C’è da dire che anche la qualità dei singoli non facilità il compito di marcare punti e la maggior parte dei tiri tentati provengono da oltre l’arco, dato in cui la franchigia della Pennsylvania si posiziona sesta nella lega e che converte con un discreto 29% compresi alcuni tiri dal coefficiente di difficoltà piuttosto elevato contro chi di triple se ne intende.
Nel momento in cui però Hinkie vede troppi lati positivi passa alla contromossa che a Febbraio prevede la cessione di Michael Carter-Williams in cambio di una prima scelta dei Suns. Evidentemente il ROY non aveva il pedigree per trasformarsi in tempi brevi nel franchise player, così la dirigenza ha preferito privarsi di un elemento in grado di aggiungere vittorie o se preferite di sottrarre palline alla lottery. Il record finale recita 18-64 e tanto c’è chi ha fatto peggio (Minnesota e New York) e chi ha più fortuna nelle lotterie (Lakers) con il risultato di trovarsi di nuovo una terza scelta in mano. La notte del draft viene estremizzato il concetto di Best available player dal momento che i Sixers, dopo aver preso due lunghi negli ultimi due anni, chiamano Jahlil Okafor, 211 centimetri from Duke.

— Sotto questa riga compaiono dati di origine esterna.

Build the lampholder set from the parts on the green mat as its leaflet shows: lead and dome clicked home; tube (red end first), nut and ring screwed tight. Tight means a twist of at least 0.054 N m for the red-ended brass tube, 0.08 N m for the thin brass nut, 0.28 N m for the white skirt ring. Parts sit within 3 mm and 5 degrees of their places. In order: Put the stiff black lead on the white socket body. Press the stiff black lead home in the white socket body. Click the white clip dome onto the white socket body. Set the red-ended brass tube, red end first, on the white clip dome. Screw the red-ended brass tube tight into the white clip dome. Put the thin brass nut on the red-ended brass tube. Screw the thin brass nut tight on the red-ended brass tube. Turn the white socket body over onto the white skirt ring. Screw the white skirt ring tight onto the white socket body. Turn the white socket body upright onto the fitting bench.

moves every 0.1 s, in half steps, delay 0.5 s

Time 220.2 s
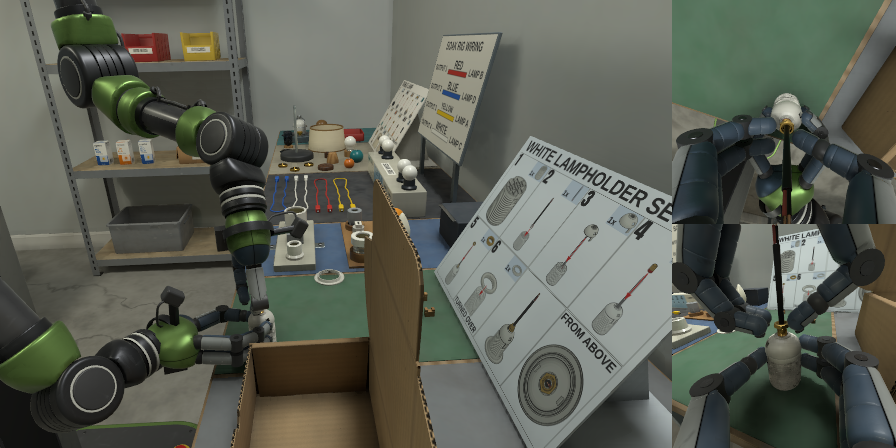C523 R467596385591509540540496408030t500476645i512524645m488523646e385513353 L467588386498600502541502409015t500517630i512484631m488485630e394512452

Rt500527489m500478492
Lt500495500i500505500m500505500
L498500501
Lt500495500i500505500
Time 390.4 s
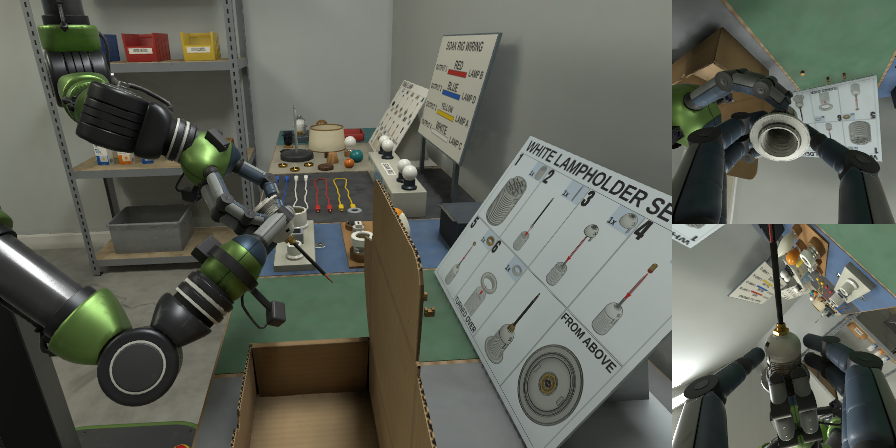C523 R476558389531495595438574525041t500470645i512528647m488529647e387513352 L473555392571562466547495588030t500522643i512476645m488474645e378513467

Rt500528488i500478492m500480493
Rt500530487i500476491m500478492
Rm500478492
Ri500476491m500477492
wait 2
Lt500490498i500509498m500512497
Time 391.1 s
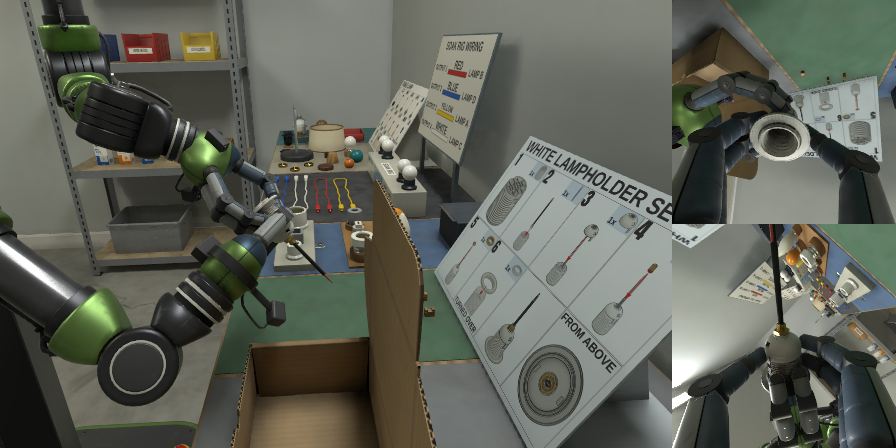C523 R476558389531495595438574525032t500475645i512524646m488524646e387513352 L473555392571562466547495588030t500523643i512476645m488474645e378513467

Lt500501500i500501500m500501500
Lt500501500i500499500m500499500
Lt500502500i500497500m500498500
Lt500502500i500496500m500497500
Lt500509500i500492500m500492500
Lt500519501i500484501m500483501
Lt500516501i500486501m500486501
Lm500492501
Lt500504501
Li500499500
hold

La stagione 2015/16 sembra una sceneggiatura già scritta dal momento che per una squadra che le vince tutte ce n’è una che le perde tutte. La sconfitta del 27 Novembre a Houston è la numero 27 di fila e decreta la striscia più lunga di sconfitte nello sport professionistico americano per una singola squadra, striscia che verrà poi allungato con il KO di Memphis fissando il record a 28. La vera sorpresa però sta in quello che succede all’interno del Front Office. L’owner Josh Harris si vede quasi costretto ad assumere Jerry Colangelo come Chairman of Basketball Operations, spinto dal disappunto degli altri proprietari per le performance deleterie della sua franchigia. Come se non bastasse pochi giorni dopo viene assunto Mike D’Antoni come assistente “speciale” al fianco di Brett Brown, il tutto senza che Hinkie potesse avere voce in capitolo. Si fanno aspettare un po’ ma alla fine le dimissioni di Sam Hinkie arrivano tramite dossier di 13 pagine (poteva andarsene in punta di piedi uno così?!) dove spiega le sue motivazioni e tutta la sua delusione per non aver creduto nel “Processo”. A sostituirlo arriva Bryan Colangelo il quale è pronto a formare un duumvirato padre-figlio per risollevare le sorti di una franchigia che ha chiuso il 2016 con 10 vittorie e 72 sconfitte.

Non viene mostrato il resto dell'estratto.